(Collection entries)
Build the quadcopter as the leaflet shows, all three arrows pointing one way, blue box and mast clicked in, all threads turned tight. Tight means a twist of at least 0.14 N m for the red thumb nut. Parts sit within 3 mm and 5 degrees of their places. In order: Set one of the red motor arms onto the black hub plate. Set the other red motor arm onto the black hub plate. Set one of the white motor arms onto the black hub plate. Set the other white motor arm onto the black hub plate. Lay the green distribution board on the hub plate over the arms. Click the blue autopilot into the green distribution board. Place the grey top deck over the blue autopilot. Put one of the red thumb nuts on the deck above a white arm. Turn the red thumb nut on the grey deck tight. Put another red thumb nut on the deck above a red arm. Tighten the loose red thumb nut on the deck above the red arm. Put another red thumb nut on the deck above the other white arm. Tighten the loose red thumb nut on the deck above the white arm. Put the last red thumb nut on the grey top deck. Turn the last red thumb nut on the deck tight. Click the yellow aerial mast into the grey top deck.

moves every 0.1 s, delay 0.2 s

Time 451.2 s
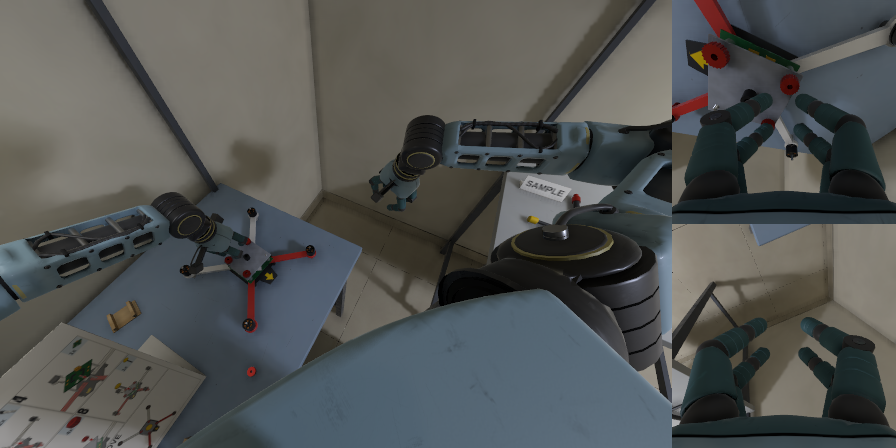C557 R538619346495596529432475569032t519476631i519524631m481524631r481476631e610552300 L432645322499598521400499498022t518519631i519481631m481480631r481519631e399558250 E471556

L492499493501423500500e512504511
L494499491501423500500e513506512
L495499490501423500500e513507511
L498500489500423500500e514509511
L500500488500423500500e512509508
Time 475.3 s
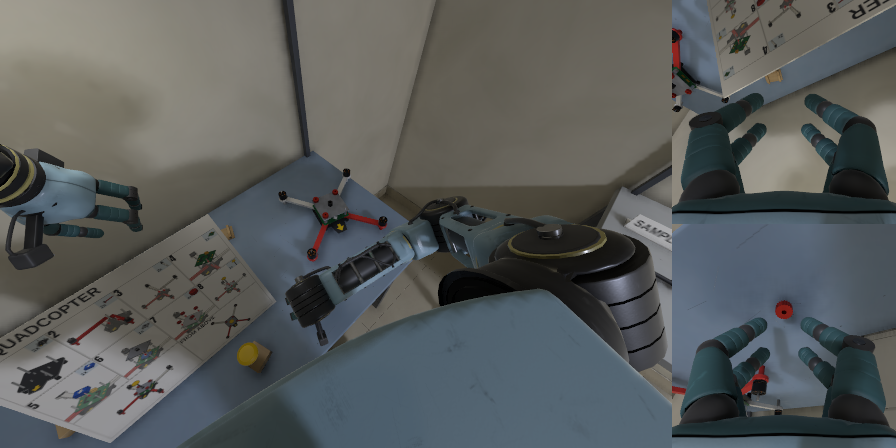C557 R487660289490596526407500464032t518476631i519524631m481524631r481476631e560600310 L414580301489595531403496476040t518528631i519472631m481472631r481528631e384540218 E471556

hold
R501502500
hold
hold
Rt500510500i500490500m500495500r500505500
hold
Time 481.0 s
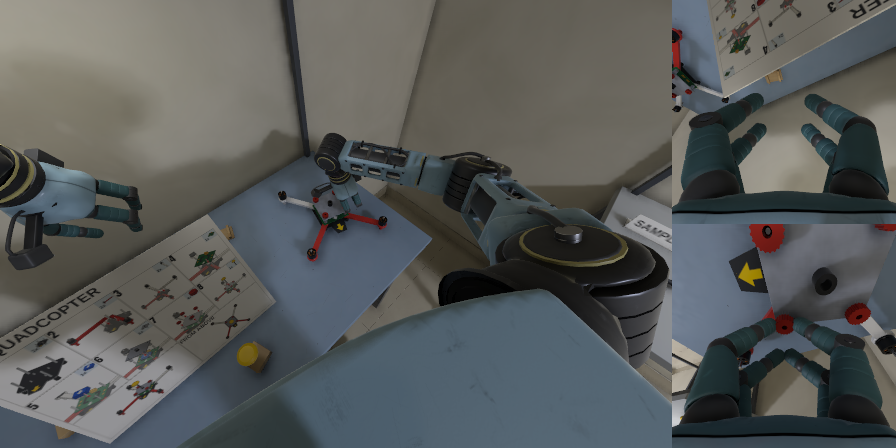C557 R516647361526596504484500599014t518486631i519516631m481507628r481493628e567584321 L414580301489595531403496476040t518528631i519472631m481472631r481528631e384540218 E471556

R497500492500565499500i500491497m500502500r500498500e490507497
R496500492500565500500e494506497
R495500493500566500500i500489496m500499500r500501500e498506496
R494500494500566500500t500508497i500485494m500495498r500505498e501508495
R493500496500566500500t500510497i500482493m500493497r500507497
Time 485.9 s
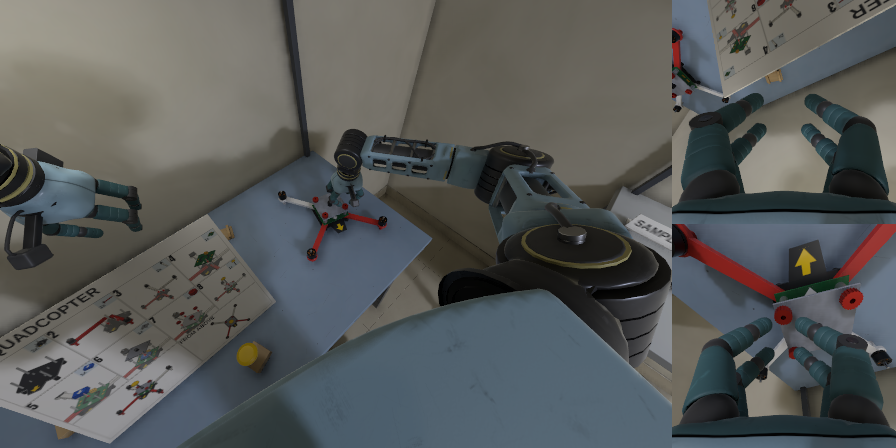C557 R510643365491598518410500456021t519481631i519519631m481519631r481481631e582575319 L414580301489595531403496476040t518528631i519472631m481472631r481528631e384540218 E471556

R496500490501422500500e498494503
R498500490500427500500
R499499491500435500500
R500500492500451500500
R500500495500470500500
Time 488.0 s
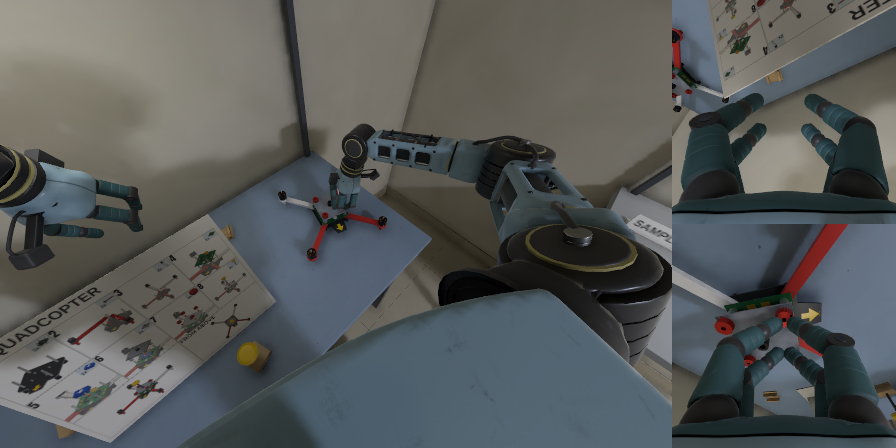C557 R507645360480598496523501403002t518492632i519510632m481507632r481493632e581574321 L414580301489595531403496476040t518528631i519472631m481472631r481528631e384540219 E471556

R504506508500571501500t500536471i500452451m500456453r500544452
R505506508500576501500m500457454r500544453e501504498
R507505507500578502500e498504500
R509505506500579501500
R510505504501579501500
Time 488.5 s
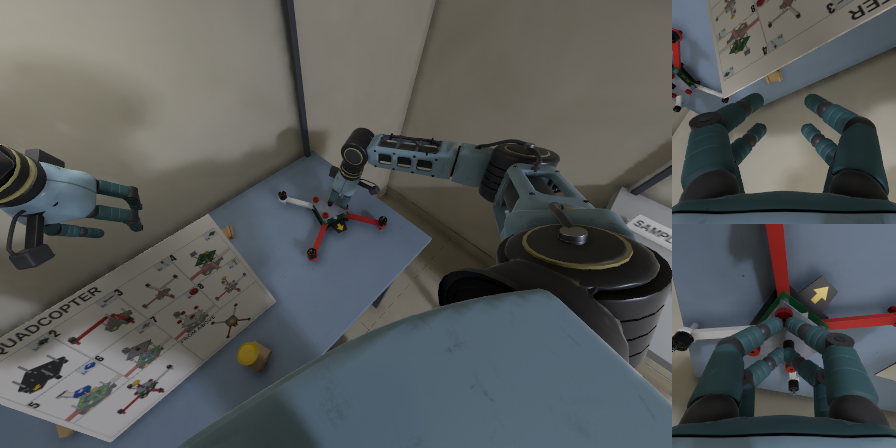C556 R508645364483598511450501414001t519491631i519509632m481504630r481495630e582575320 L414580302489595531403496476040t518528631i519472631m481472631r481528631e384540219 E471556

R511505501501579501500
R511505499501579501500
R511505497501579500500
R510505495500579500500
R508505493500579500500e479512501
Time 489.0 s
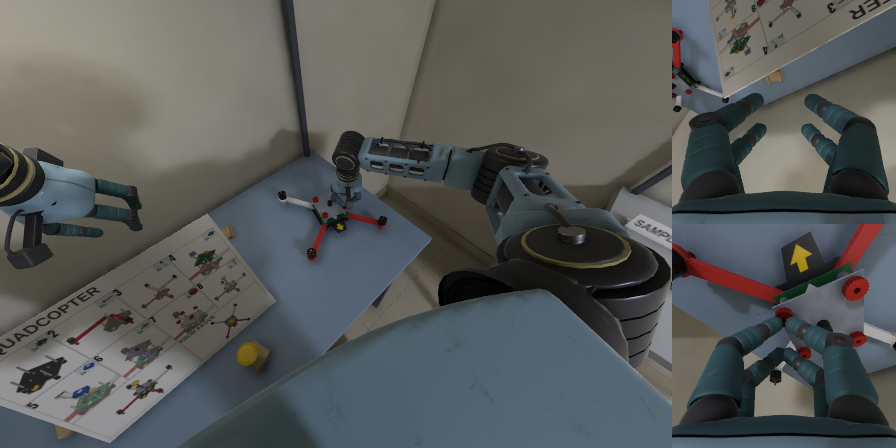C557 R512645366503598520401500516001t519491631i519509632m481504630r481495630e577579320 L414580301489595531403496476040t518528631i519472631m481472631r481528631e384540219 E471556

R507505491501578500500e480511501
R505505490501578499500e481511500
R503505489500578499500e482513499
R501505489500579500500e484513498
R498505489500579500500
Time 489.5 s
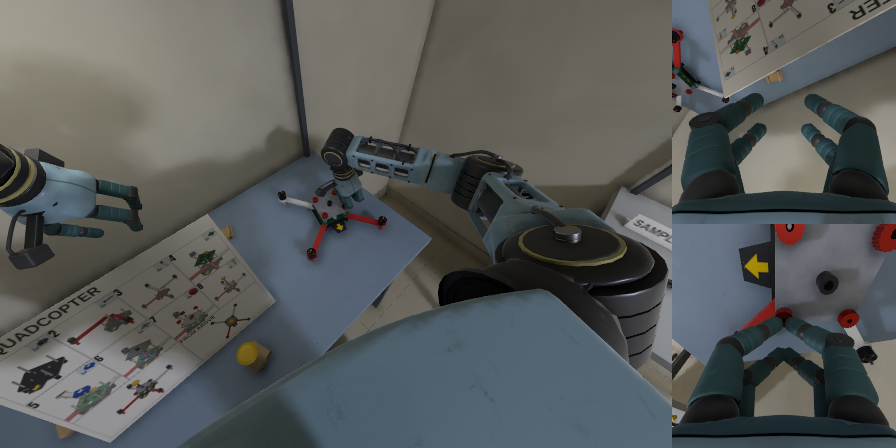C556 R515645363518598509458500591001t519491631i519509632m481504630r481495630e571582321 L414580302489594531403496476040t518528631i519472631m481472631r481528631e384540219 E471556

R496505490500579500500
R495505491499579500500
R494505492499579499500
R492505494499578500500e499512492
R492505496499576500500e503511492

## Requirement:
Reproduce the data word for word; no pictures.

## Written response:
Build the quadcopter as the leaflet shows, all three arrows pointing one way, blue box and mast clicked in, all threads turned tight. Tight means a twist of at least 0.14 N m for the red thumb nut. Parts sit within 3 mm and 5 degrees of their places. In order: Set one of the red motor arms onto the black hub plate. Set the other red motor arm onto the black hub plate. Set one of the white motor arms onto the black hub plate. Set the other white motor arm onto the black hub plate. Lay the green distribution board on the hub plate over the arms. Click the blue autopilot into the green distribution board. Place the grey top deck over the blue autopilot. Put one of the red thumb nuts on the deck above a white arm. Turn the red thumb nut on the grey deck tight. Put another red thumb nut on the deck above a red arm. Tighten the loose red thumb nut on the deck above the red arm. Put another red thumb nut on the deck above the other white arm. Tighten the loose red thumb nut on the deck above the white arm. Put the last red thumb nut on the grey top deck. Turn the last red thumb nut on the deck tight. Click the yellow aerial mast into the grey top deck.

moves every 0.1 s, delay 0.2 s

Time 451.2 s
C557 R538619346495596529432475569032t519476631i519524631m481524631r481476631e610552300 L432645322499598521400499498022t518519631i519481631m481480631r481519631e399558250 E471556

L492499493501423500500e512504511
L494499491501423500500e513506512
L495499490501423500500e513507511
L498500489500423500500e514509511
L500500488500423500500e512509508
Time 475.3 s
C557 R487660289490596526407500464032t518476631i519524631m481524631r481476631e560600310 L414580301489595531403496476040t518528631i519472631m481472631r481528631e384540218 E471556

hold
R501502500
hold
hold
Rt500510500i500490500m500495500r500505500
hold
Time 481.0 s
C557 R516647361526596504484500599014t518486631i519516631m481507628r481493628e567584321 L414580301489595531403496476040t518528631i519472631m481472631r481528631e384540218 E471556

R497500492500565499500i500491497m500502500r500498500e490507497
R496500492500565500500e494506497
R495500493500566500500i500489496m500499500r500501500e498506496
R494500494500566500500t500508497i500485494m500495498r500505498e501508495
R493500496500566500500t500510497i500482493m500493497r500507497
Time 485.9 s
C557 R510643365491598518410500456021t519481631i519519631m481519631r481481631e582575319 L414580301489595531403496476040t518528631i519472631m481472631r481528631e384540218 E471556

R496500490501422500500e498494503
R498500490500427500500
R499499491500435500500
R500500492500451500500
R500500495500470500500
Time 488.0 s
C557 R507645360480598496523501403002t518492632i519510632m481507632r481493632e581574321 L414580301489595531403496476040t518528631i519472631m481472631r481528631e384540219 E471556

R504506508500571501500t500536471i500452451m500456453r500544452
R505506508500576501500m500457454r500544453e501504498
R507505507500578502500e498504500
R509505506500579501500
R510505504501579501500
Time 488.5 s
C556 R508645364483598511450501414001t519491631i519509632m481504630r481495630e582575320 L414580302489595531403496476040t518528631i519472631m481472631r481528631e384540219 E471556

R511505501501579501500
R511505499501579501500
R511505497501579500500
R510505495500579500500
R508505493500579500500e479512501
Time 489.0 s
C557 R512645366503598520401500516001t519491631i519509632m481504630r481495630e577579320 L414580301489595531403496476040t518528631i519472631m481472631r481528631e384540219 E471556

R507505491501578500500e480511501
R505505490501578499500e481511500
R503505489500578499500e482513499
R501505489500579500500e484513498
R498505489500579500500
Time 489.5 s
C556 R515645363518598509458500591001t519491631i519509632m481504630r481495630e571582321 L414580302489594531403496476040t518528631i519472631m481472631r481528631e384540219 E471556

R496505490500579500500
R495505491499579500500
R494505492499579499500
R492505494499578500500e499512492
R492505496499576500500e503511492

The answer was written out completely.